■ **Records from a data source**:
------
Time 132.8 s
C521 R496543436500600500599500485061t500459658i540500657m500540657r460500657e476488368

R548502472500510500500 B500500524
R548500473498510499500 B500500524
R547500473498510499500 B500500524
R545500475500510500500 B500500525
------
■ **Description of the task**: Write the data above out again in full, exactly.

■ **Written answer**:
Time 132.8 s
C521 R496543436500600500599500485061t500459658i540500657m500540657r460500657e476488368

R548502472500510500500 B500500524
R548500473498510499500 B500500524
R547500473498510499500 B500500524
R545500475500510500500 B500500525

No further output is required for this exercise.